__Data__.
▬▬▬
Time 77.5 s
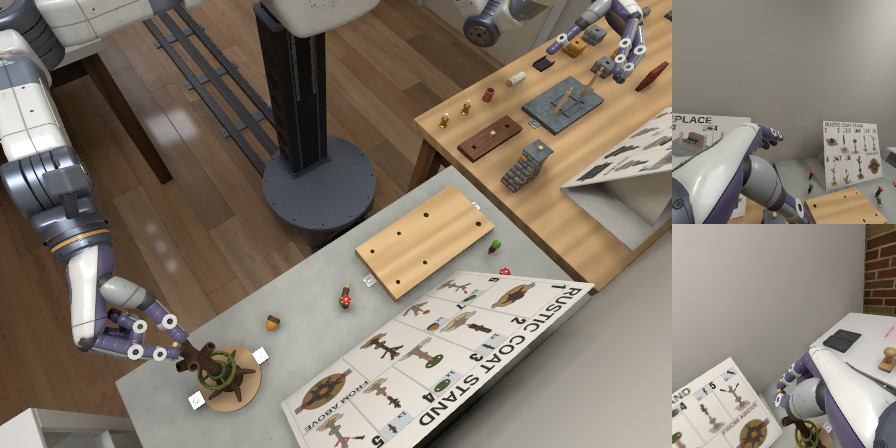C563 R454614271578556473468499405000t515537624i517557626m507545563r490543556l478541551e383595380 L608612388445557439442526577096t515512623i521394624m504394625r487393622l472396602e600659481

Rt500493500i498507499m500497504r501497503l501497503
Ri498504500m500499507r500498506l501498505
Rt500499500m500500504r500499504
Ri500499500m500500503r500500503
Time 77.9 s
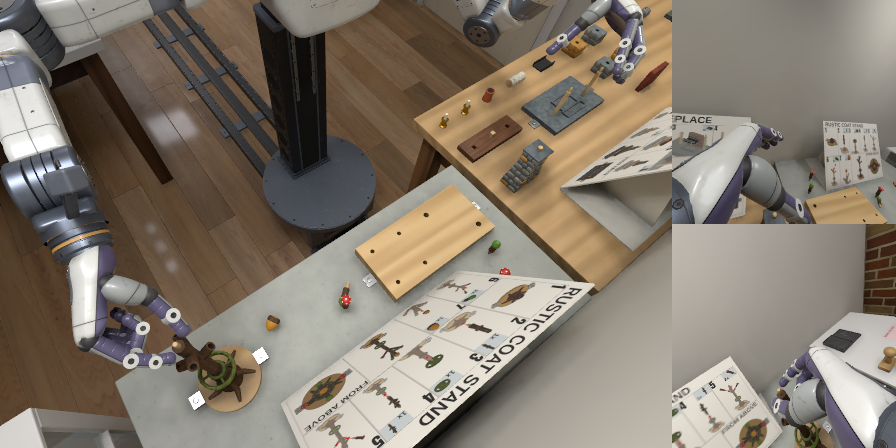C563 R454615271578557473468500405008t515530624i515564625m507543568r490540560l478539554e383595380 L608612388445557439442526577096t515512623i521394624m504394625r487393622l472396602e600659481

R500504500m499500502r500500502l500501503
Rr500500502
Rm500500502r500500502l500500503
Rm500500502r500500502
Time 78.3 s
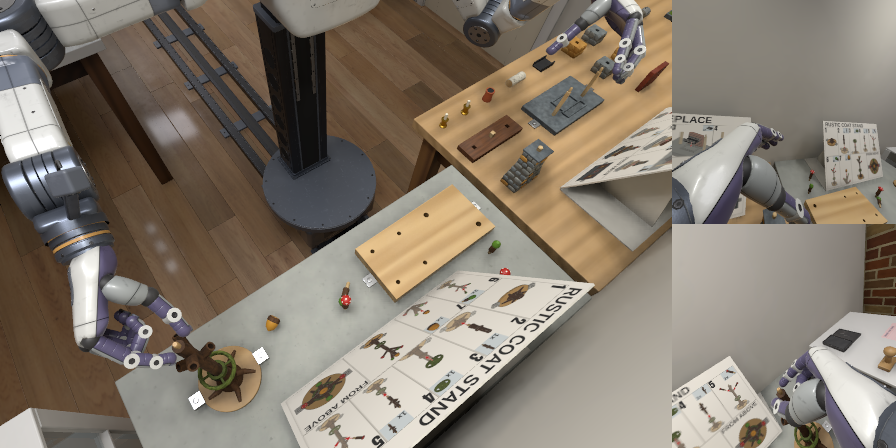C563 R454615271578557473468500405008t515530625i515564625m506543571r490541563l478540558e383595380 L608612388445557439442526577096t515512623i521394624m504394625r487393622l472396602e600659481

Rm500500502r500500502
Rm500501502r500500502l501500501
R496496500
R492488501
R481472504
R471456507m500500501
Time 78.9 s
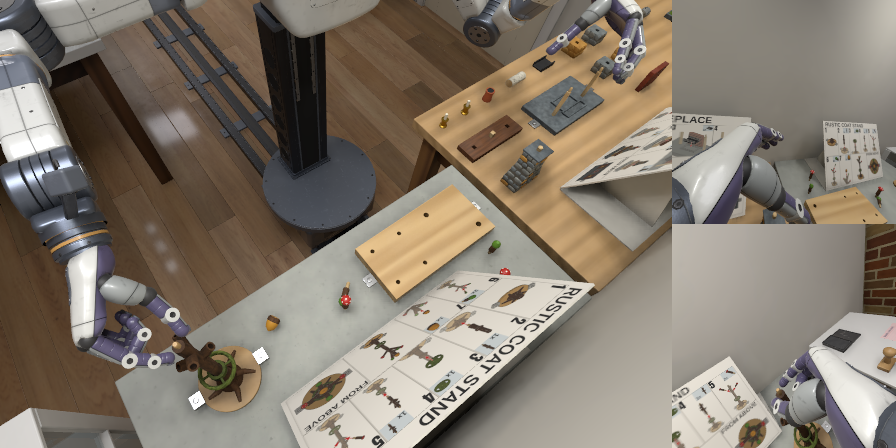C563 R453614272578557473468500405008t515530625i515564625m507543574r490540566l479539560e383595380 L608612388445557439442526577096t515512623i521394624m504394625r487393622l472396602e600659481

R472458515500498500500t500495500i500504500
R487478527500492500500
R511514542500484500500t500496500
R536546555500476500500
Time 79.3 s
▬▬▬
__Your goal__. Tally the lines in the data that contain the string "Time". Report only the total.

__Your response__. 5